Subject-Token Route (durable passkey step-up)

To enable durable passkey step-up, add a same-origin subject-token route. The widget calls it to obtain a server-minted identity token bound to your site, the widget session, and the request origin.

import { createNotabotSubjectTokenRoute } from "@srcabc/notabot-next/server"

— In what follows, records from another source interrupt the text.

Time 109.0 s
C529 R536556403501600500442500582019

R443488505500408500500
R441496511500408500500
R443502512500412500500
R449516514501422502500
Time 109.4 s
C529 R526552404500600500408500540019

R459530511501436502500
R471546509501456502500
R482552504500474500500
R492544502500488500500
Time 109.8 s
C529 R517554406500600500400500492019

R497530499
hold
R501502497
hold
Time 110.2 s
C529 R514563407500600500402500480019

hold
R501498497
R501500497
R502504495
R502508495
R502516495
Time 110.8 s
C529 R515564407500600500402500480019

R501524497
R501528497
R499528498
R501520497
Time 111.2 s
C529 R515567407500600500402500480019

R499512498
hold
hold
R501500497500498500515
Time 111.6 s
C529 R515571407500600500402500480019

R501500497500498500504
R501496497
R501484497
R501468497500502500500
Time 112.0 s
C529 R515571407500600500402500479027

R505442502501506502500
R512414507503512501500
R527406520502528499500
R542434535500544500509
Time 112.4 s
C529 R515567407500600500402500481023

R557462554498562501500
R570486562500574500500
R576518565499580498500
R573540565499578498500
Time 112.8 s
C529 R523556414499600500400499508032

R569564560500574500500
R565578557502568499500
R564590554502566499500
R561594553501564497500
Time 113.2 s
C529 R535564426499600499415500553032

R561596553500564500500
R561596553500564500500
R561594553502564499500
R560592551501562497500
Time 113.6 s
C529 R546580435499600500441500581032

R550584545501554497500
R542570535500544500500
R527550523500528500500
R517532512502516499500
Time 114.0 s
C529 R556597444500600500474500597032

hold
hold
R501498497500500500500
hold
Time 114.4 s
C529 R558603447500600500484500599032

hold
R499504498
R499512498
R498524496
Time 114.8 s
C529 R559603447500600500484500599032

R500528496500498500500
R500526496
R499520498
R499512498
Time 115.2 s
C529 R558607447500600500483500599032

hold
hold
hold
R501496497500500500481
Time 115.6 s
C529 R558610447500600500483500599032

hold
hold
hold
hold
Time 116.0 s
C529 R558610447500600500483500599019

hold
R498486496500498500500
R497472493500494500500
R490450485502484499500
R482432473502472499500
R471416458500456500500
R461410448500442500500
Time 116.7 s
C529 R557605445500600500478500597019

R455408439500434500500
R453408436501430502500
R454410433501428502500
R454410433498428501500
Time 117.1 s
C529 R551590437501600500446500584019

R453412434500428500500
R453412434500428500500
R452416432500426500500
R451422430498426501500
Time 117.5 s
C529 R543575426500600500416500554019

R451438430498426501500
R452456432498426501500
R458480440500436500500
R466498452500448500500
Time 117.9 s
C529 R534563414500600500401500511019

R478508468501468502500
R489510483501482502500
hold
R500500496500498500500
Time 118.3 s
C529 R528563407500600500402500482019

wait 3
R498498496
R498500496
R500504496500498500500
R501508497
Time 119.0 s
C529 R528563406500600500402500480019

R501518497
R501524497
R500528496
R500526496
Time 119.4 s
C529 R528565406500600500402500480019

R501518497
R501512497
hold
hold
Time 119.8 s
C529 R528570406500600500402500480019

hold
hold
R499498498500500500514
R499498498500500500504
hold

export const POST = createNotabotSubjectTokenRoute({
  siteKey: process.env.NOTABOT_SITE_KEY!,
  signingSecret: process.env.NOTABOT_SIGNING_SECRET!,
  subjectCookieName: "notabot_subject",
  allowedScopes: ["challenge", "verify", "register"],
  defaultScopes: ["challenge", "verify"],
})
  • The subject identity is server-authoritative: it lives in a long-lived HttpOnly first-party cookie and is never taken from the request body. Don't send your own subject_id from the client.
  • requested_scopes are allowlisted; unknown scopes are rejected. register enables passkey enrolment; manage_credentials is not granted by default.
  • The endpoint must be same-origin with the page (the NotabotGate subjectTokenUrl is resolved to an absolute same-origin URL and a cross-origin URL is rejected).
  • It fails closed (503) without a signing secret and never logs raw tokens.

Passkey policy

Passkey mode is owned by the Notabot developer portal per-URL/action policy (disabled | optional | step_up | required). Do not set it from the frontend in production. The optional passkeyMode prop on NotabotGate is an explicit override for demos/local development only.

apiBase

You may pass either form to apiBase; the package normalizes internally:

https://notabot.srcabc.com
https://notabot.srcabc.com/api/v1

The widget uses the /api/v1 form; NotabotValidator uses the host-only form (its paths already include /api/v1). Mixing them by hand causes /api/v1/api/v1/...; the helpers widgetApiBase/validatorApiBase (exported) prevent that.

Security notes

  • Server mints identity and signs contracts; the client only requests verification.
  • Never expose NOTABOT_SIGNING_SECRET / NOTABOT_UNLOCK_COOKIE_SECRET to the browser.
  • All cryptography lives in @srcabc/notabot-server; this package never reimplements it.
  • The unlock and subject-token routes fail closed on every error.

Events

NotabotGate reacts to the widget events: notabot:verified (success), notabot:failed, notabot:error, notabot:expired (challenge expired — actionable "solve again", no auto-retry). Passkey notabot:passkey:fallback / passkey:* events are informational and never treated as fatal (the CAPTCHA fallback still proceeds).